Each year, over 10 million children die, 4 million of these in the first four weeks of life (the neonatal period). In this same period after birth, the majority of the world's 0.5 million maternal deaths also occur. The World Health Report 2005 calls for new momentum to address and improve maternal, neonatal and child health.

Meeting the Millennium Development Goal for child survival (MDG 4) requires a two-thirds reduction in death rates for children under the age of 5 by 2015. This target will not be met without substantial reductions in neonatal mortality, since neonatal deaths comprise almost 40 per cent of under 5 child deaths. The MDG 5 targets for maternal health include a three-quarters reduction in the risk of maternal death. However, progress towards this goal is slow.

Simple community-based approaches could reduce neonatal deaths by up to one third, and avert over half of child deaths. However, to save more maternal lives, and to achieve greater reductions in neonatal deaths, skilled care is required at and after childbirth.
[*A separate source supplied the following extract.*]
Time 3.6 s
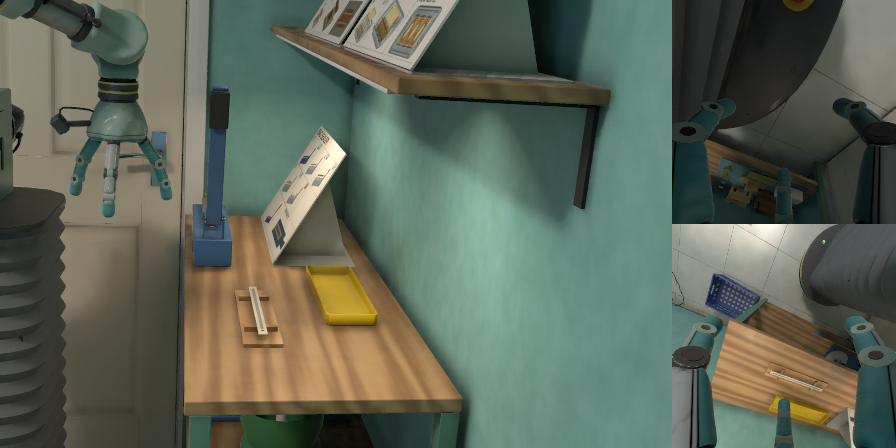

Currently coverage of such skilled care is low: over half of neonatal deaths occur at home with no contact with the health care system, and over 60 million women deliver without skilled care each year.
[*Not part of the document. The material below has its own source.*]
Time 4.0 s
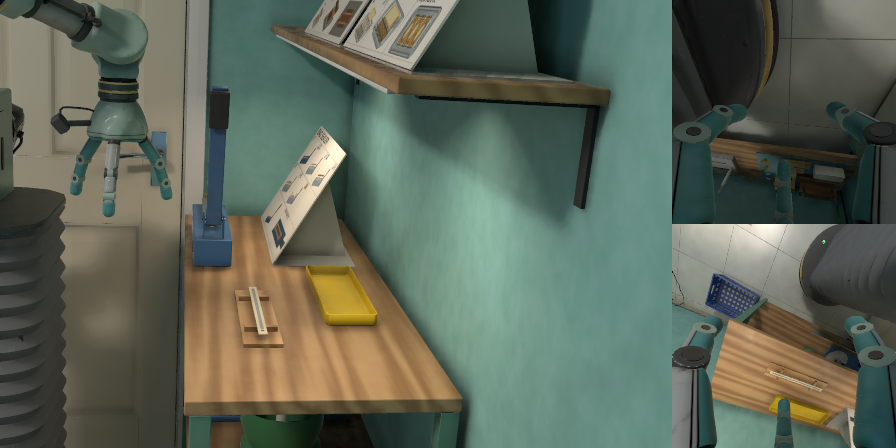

Africa and South Asia together account for two-thirds of maternal and neonatal deaths, but the least progress in increasing coverage of skilled care has been made in these regions, especially for the poor.

 

Current position

The MDGs for maternal and child health will only be met if major progress is made in scaling up coverage of key interventions around the time of birth and in the early postpartum/postnatal period – when risk of death is greatest and current coverage of care at its lowest. At the current rate of progress (two per cent per year) fewer than 50 per cent of women in sub-Saharan Africa will be delivering with a skilled attendant in 2015.

Moreover, national averages hide much lower coverage for the poor. These gaps in care continue while global policy swings between community-based and facility-based, skilled care. In addition, maternal and child health advocates have tended to compete for resources and neither have been investing in interventions that specifically address newborn survival.